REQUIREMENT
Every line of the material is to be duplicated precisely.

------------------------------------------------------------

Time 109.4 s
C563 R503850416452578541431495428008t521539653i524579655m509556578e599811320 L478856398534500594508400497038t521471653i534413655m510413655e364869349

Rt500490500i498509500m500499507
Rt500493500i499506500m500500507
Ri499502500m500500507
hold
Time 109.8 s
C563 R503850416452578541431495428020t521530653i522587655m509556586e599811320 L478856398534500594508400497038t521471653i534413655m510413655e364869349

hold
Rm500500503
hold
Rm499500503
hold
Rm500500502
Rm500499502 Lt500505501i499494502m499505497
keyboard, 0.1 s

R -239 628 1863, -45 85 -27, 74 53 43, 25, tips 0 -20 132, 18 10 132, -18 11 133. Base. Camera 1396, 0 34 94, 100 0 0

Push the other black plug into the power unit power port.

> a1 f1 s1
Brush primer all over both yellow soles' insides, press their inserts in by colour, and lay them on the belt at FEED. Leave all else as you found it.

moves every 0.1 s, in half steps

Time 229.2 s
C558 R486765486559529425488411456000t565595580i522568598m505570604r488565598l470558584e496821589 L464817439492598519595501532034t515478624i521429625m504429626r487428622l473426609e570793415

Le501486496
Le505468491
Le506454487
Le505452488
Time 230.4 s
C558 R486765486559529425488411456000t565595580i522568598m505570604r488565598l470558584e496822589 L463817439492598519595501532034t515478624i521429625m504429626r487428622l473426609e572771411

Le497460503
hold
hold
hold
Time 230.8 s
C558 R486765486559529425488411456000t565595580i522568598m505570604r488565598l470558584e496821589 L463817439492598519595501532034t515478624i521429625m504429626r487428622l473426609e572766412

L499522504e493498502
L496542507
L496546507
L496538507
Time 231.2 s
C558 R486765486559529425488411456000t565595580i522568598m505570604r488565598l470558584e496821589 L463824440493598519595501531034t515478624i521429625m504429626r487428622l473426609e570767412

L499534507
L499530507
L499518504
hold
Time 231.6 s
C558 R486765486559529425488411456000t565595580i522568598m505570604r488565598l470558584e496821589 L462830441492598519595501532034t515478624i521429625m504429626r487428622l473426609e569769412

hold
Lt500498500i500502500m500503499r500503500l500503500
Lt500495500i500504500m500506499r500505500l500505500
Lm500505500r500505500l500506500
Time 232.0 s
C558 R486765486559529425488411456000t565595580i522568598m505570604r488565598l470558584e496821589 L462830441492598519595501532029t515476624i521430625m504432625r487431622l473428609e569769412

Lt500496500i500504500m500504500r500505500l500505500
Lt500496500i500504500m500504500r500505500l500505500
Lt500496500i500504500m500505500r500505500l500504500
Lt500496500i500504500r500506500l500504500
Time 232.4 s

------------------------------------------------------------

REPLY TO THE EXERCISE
Time 109.4 s
C563 R503850416452578541431495428008t521539653i524579655m509556578e599811320 L478856398534500594508400497038t521471653i534413655m510413655e364869349

Rt500490500i498509500m500499507
Rt500493500i499506500m500500507
Ri499502500m500500507
hold
Time 109.8 s
C563 R503850416452578541431495428020t521530653i522587655m509556586e599811320 L478856398534500594508400497038t521471653i534413655m510413655e364869349

hold
Rm500500503
hold
Rm499500503
hold
Rm500500502
Rm500499502 Lt500505501i499494502m499505497
keyboard, 0.1 s

R -239 628 1863, -45 85 -27, 74 53 43, 25, tips 0 -20 132, 18 10 132, -18 11 133. Base. Camera 1396, 0 34 94, 100 0 0

Push the other black plug into the power unit power port.

> a1 f1 s1
Brush primer all over both yellow soles' insides, press their inserts in by colour, and lay them on the belt at FEED. Leave all else as you found it.

moves every 0.1 s, in half steps

Time 229.2 s
C558 R486765486559529425488411456000t565595580i522568598m505570604r488565598l470558584e496821589 L464817439492598519595501532034t515478624i521429625m504429626r487428622l473426609e570793415

Le501486496
Le505468491
Le506454487
Le505452488
Time 230.4 s
C558 R486765486559529425488411456000t565595580i522568598m505570604r488565598l470558584e496822589 L463817439492598519595501532034t515478624i521429625m504429626r487428622l473426609e572771411

Le497460503
hold
hold
hold
Time 230.8 s
C558 R486765486559529425488411456000t565595580i522568598m505570604r488565598l470558584e496821589 L463817439492598519595501532034t515478624i521429625m504429626r487428622l473426609e572766412

L499522504e493498502
L496542507
L496546507
L496538507
Time 231.2 s
C558 R486765486559529425488411456000t565595580i522568598m505570604r488565598l470558584e496821589 L463824440493598519595501531034t515478624i521429625m504429626r487428622l473426609e570767412

L499534507
L499530507
L499518504
hold
Time 231.6 s
C558 R486765486559529425488411456000t565595580i522568598m505570604r488565598l470558584e496821589 L462830441492598519595501532034t515478624i521429625m504429626r487428622l473426609e569769412

hold
Lt500498500i500502500m500503499r500503500l500503500
Lt500495500i500504500m500506499r500505500l500505500
Lm500505500r500505500l500506500
Time 232.0 s
C558 R486765486559529425488411456000t565595580i522568598m505570604r488565598l470558584e496821589 L462830441492598519595501532029t515476624i521430625m504432625r487431622l473428609e569769412

Lt500496500i500504500m500504500r500505500l500505500
Lt500496500i500504500m500504500r500505500l500505500
Lt500496500i500504500m500505500r500505500l500504500
Lt500496500i500504500r500506500l500504500
Time 232.4 s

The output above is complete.